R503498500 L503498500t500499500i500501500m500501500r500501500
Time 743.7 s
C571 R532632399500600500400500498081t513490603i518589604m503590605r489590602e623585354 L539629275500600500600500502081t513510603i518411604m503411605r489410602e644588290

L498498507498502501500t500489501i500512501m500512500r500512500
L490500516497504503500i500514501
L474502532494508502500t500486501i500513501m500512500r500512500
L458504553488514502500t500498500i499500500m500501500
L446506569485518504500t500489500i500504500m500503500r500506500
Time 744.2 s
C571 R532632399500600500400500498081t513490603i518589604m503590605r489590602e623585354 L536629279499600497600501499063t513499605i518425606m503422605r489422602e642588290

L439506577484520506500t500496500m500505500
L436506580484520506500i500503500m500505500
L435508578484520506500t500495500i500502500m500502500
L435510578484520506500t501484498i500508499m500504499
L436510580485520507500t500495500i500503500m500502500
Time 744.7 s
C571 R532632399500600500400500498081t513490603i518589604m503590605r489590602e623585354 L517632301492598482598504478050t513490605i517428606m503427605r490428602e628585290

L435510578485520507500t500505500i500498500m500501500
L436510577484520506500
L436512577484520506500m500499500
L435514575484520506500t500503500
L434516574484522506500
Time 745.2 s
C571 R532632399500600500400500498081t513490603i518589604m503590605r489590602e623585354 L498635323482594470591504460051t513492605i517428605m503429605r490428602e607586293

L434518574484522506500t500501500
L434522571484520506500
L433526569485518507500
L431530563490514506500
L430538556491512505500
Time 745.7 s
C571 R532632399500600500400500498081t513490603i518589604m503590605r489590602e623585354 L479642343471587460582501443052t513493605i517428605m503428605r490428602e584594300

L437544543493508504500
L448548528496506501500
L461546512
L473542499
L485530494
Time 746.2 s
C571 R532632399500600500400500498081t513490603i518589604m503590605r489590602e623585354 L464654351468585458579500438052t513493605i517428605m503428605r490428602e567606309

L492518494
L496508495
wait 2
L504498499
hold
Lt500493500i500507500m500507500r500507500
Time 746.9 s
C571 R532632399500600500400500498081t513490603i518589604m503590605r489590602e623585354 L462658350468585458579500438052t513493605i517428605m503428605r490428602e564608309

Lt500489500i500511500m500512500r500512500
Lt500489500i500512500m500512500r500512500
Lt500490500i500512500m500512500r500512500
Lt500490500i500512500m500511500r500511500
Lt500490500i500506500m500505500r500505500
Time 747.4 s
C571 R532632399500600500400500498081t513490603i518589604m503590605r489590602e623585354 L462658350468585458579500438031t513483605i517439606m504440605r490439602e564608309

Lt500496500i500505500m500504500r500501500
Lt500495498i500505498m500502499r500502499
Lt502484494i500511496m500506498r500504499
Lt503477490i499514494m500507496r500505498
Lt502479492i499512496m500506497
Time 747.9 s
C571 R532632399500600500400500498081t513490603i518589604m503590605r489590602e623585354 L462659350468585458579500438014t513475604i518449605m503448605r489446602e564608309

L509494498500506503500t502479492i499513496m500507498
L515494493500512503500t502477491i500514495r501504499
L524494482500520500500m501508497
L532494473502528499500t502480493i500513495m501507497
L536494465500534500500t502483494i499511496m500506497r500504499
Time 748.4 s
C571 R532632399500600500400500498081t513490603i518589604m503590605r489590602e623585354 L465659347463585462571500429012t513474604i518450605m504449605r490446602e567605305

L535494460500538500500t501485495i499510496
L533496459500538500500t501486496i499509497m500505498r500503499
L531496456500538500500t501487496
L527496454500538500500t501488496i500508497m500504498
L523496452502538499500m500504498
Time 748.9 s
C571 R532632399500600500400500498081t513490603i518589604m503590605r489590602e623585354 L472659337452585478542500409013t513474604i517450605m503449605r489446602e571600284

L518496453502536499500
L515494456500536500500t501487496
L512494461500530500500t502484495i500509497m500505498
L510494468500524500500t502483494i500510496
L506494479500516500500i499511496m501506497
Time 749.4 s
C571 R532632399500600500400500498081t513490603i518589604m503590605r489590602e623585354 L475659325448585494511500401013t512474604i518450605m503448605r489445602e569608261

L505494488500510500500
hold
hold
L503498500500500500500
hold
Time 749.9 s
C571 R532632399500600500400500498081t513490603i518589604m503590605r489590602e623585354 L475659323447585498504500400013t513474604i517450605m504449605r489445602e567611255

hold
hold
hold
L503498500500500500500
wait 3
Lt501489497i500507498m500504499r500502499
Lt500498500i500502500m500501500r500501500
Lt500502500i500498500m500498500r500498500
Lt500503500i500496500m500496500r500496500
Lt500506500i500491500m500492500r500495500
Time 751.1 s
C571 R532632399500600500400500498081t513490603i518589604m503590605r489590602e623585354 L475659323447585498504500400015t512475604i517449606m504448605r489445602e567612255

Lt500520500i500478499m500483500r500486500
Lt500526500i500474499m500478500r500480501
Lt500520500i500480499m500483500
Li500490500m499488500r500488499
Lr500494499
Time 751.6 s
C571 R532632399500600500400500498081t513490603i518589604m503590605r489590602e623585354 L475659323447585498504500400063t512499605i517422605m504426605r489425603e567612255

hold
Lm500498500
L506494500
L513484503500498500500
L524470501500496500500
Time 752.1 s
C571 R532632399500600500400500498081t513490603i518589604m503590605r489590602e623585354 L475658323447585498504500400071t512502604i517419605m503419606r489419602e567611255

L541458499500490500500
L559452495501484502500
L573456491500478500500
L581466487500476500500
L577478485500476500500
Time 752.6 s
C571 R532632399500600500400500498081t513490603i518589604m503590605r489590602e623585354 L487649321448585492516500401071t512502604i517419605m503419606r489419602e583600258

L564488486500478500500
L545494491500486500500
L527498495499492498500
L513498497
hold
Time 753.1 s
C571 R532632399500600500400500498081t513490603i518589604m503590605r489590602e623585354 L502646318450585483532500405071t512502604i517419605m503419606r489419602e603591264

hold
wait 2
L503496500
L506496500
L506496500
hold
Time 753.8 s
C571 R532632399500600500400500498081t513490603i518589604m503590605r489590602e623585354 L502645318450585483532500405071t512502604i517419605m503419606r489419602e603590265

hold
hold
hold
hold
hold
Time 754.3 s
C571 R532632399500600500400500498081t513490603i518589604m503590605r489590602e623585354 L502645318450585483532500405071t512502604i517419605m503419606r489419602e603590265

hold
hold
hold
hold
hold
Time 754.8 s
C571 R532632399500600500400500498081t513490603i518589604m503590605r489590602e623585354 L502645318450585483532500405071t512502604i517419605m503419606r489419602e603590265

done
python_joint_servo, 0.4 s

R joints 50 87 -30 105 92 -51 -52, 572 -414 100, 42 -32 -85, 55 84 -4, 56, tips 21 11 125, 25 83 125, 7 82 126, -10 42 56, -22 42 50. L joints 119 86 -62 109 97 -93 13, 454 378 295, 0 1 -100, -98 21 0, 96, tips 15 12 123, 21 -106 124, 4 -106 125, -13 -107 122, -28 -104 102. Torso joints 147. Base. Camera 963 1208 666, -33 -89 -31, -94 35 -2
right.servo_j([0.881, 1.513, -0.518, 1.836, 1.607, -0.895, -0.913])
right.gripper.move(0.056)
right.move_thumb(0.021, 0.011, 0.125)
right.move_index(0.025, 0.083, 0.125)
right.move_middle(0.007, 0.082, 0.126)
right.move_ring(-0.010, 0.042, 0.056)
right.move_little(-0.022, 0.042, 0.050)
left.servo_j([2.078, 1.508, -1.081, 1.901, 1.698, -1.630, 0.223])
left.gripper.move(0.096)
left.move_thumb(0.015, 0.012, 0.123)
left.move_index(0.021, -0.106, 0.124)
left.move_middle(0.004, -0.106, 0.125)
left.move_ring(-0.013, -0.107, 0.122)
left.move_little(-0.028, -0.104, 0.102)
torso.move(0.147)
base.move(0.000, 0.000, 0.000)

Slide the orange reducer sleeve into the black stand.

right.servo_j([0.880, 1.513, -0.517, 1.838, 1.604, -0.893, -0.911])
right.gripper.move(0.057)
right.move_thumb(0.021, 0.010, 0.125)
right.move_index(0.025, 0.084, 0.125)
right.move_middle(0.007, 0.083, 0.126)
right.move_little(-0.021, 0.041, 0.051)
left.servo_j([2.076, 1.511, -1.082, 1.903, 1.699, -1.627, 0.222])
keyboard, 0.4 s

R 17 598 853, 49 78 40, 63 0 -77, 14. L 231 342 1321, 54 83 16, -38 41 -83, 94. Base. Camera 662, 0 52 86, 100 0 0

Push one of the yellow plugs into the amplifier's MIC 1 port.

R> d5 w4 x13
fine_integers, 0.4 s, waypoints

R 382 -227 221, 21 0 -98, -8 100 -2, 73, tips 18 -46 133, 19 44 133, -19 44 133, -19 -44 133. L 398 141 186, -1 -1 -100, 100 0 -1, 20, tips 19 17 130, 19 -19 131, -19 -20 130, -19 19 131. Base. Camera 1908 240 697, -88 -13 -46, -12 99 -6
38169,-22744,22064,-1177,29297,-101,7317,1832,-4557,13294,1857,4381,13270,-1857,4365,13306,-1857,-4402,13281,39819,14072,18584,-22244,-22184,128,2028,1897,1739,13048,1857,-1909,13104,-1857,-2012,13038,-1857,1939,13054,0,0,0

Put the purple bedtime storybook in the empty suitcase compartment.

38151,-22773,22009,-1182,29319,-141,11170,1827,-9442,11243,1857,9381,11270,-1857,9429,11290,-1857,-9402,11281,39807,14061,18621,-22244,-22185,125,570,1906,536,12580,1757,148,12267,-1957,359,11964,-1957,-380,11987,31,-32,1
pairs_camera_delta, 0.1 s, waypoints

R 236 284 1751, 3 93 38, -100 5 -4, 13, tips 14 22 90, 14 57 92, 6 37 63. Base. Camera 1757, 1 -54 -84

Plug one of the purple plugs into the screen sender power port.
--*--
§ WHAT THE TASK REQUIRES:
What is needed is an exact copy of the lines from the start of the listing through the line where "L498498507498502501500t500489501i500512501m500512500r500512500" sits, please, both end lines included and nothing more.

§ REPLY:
R503498500 L503498500t500499500i500501500m500501500r500501500
Time 743.7 s
C571 R532632399500600500400500498081t513490603i518589604m503590605r489590602e623585354 L539629275500600500600500502081t513510603i518411604m503411605r489410602e644588290

L498498507498502501500t500489501i500512501m500512500r500512500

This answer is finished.